The power to commit or fine for contempt is essential to the existence of every court. Business cannot be conducted, unless the court can suppress disturbances, and the only means of doing that is by immediate punishment. A breach of the peace in facie curiae is a direct disturbance and a palpable contempt of the authority of the court. It is a case that does not admit of delay, and the court would be without dignity, that did not punish it promptly and without trial. Necessarily there can be no inquiry de novo in another court, as to the truth of the fact. There is no mode provided for conducting such an enquiry. There is no prosecution, no plea, nor issue upon which there can be a trial. Indeed, the person is conclusively fixed with the act, for the record declares it to have been done in court, and the record is entitled to as much faith in that statement, as it is as to any other matter appearing by the record to have been transacted by or before the court. It mates it as certain, judicially speaking, that this person and another fought in the presence of the court, as that the court fined them therefor; and the fact cannot be controverted.

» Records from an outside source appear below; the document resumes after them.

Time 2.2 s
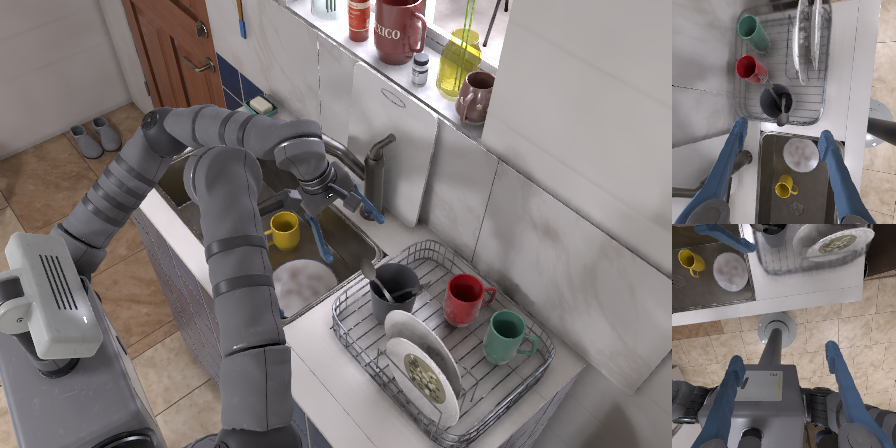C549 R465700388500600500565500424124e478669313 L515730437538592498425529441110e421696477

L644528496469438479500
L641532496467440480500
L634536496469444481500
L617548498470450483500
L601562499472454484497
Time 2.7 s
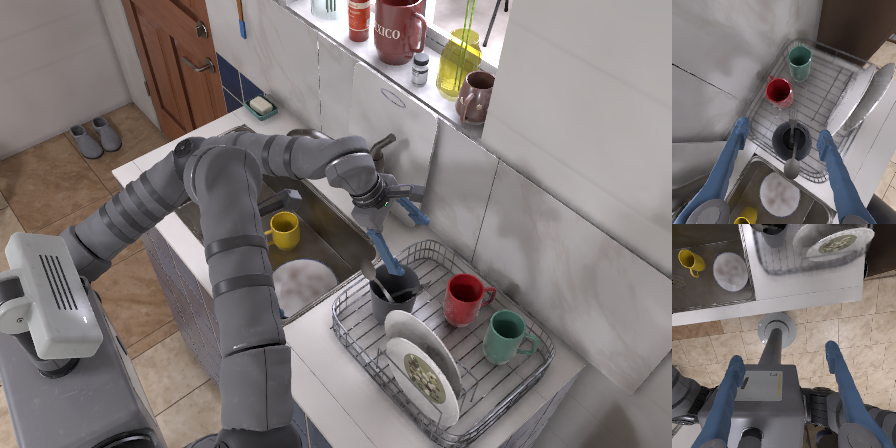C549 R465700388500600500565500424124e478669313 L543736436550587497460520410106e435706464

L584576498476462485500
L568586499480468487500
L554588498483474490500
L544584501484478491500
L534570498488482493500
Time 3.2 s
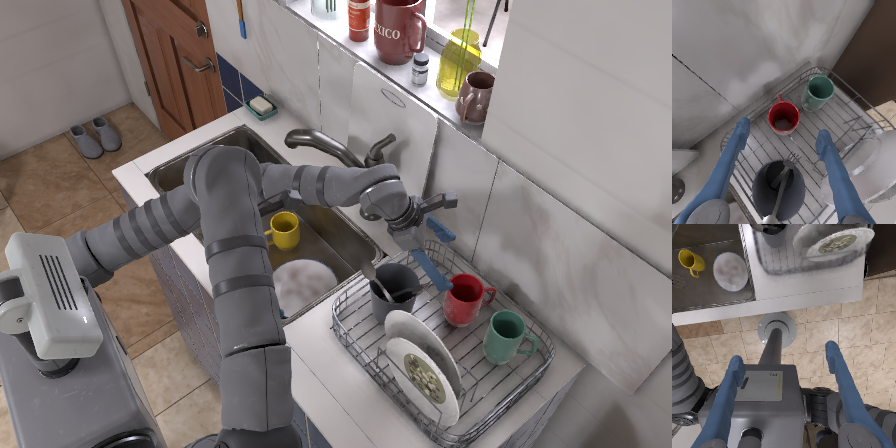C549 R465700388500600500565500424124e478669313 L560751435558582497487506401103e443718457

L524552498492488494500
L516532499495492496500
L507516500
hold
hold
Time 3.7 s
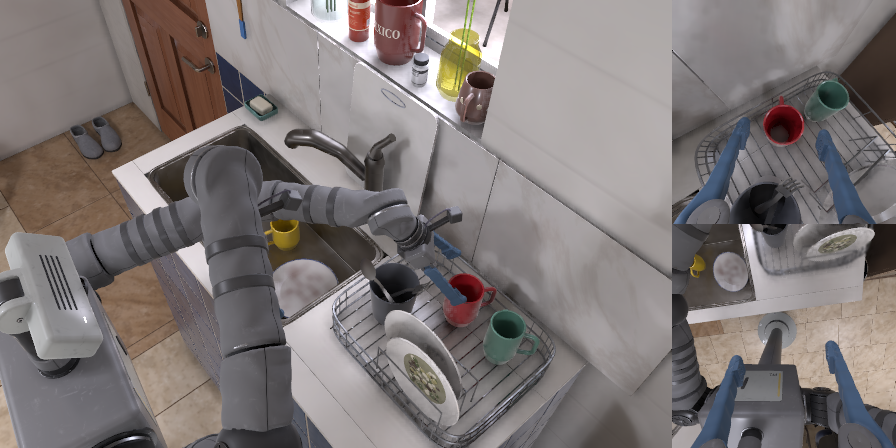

The State v. Yancy. 1 Law. Repos. 119, establishes, that punishment for a contempt, and a conviction on an indictment for the same act, when a crime, are diverso intuitu, and will stand together. Besides, the fine for the contempt was here the first laid, and therefore could not be affected by the subsequent proceeding by indictment.
• Admitting then, that this writ of certiorari would lie in any case of the kind,- it was properly refused in the present; which will be certified accordingly.
Per Curiam, Ordered to be certified accordingly.